Looking Back – That Infamous Trip to Mexico


In a couple of prior posts I have referenced the great vacation we took to Mexico in 2017 that helped spark our decision to try traveling for a year, so it seems appropriate to share details about that trip. It actually all starts with a long ago episode of House Hunters International, in which a woman was purchasing a home in which to retire in Mérida. They described the city as an artistic community, full of charm, and extraordinarily inexpensive. I made a mental note.

So when planning our winter getaway to break up the Missouri winter, I presented Chad with three options, one of which was Mérida. Even compared to flying down to Florida to stay with his parents, Mérida was cheaper. And so that was Chad’s choice.

Upon further research, I discovered that Mérida is actually a really large city. So, knowing our preferred travel style (expect a future post on “The Vegas Principle”), I found some additional places in Mexico to visit with Mérida as our main base. Of course, since Chad and I were both still in the mode of working all the time, this mid-winter break would be limited to only a week. This was our itinerary for a mid-February week in the Yucatan:

  • Arrived in Mérida late Sunday night, picked up our rental car and checked into hotel. This did not go altogether smoothly, as at that time we weren’t carrying credit cards (just debit cards) and the place we had the reservation had a policy against debit cards. Happily, we found an alternative car rental at the airport and it all turned out ok. We missed the street fair we hoped to check out, but after checking into our Freda Kahlo-inspired hotel, enjoyed a nice dinner out along one of the squares.
  • Spent Monday exploring Mérida, including the market, the buildings around the Plaza Grande, and the Museo del Mundo Maya (Museum of the Mayan World) to provide context for the rest of our visit. I believe this was also the night we tried Mezcal, a liquor made from agave that is like a smokier tequila. It came with orange slices, chili salt and dried bugs. Dinner that night was at a fancy Italian place.
  • On Tuesday we drove to the Ek’ Balam Mayan ruins, one of Mexico’s best-kept secrets, which we’d first visited in 2006 on a trip with Chad’s folks. It had definitely become more developed in the 11 intervening years, but was still not at all crowded and this time around we also came prepared to swim in its awesome cenote. After Ek’ Balam we visited the town of Valladoid for a fantastic lunch that included fresh guacamole prepared tableside.
  • On Wednesday, we left our Mérida hotel and drove to the beach town of Progreso. We swam and sunbathed for a couple of hours, having rented chairs from a beach vendor. Then we went to a beachside sports bar to watch Arsenal’s Champions League match and enjoyed some lovely bar snack and a very impressive pulpo (grilled octopus). What we did not enjoy was the match, because Arsenal played terribly. I’m still not over it. From there we drove on to the walled city of Campeche.
  • On Thursday we explored Campeche, walking along the city walls, touring its hole-in-the-wall museums about colonials and pirates, and walking along the sea. We enjoyed a fabulous dinner on its restaurant row, Calle Ocho.
  • On Friday we were back in the car, this time headed to the amazing Uxmal ruins, which are stunning and huge. After lunch at a resort nearby, we swam in a couple of great cenotes (X’Batún and Dzombakal) off the beaten path in the town of San Antonio Mulix and made it back to Mérida in time to catch the Mayan ball game demonstration on the square and enjoy one last nice dinner out.
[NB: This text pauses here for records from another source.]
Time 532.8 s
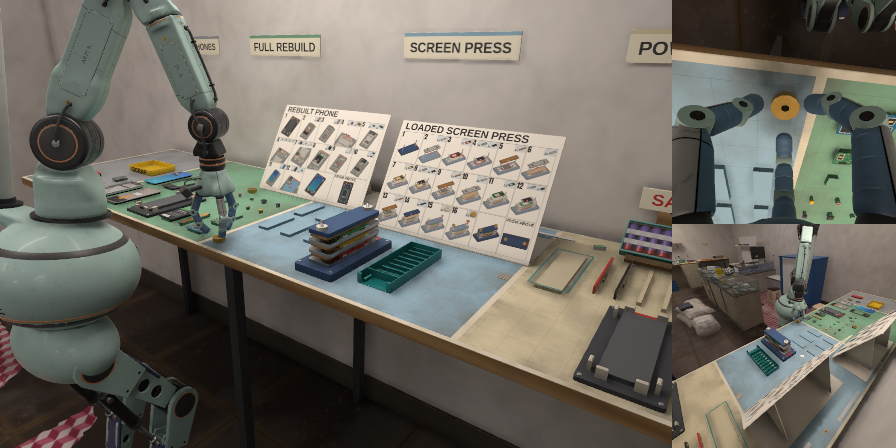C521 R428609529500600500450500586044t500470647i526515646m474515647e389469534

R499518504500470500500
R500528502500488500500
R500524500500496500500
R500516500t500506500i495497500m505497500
In summary, we had a fabulous time. The ruins amazed us, the cenotes were an experience, the people were friendly, the food was fantastic. And this whole vacation – staying in decent hotels, eating and drinking well in the best restaurants, driving to multiple cities – only cost $2,000 including our flights (which alone totaled about $700).

I happened to have a family visit planned immediately upon returning to the US and on the airplane down to visit my grandpa in Texas, I started reading The 4-Hour Work Week. The way that book presented entrepreneurship combined with the experience I’d just had in Mexico completely clicked in my brain. And that was the start.

Mexico had been incredibly affordable. If it was possible to live in Mexico for less than the United States, maybe the other places mentioned in the book were plausible as well. And before I knew it, I had convinced my husband that we should pivot our lives and start traveling full-time.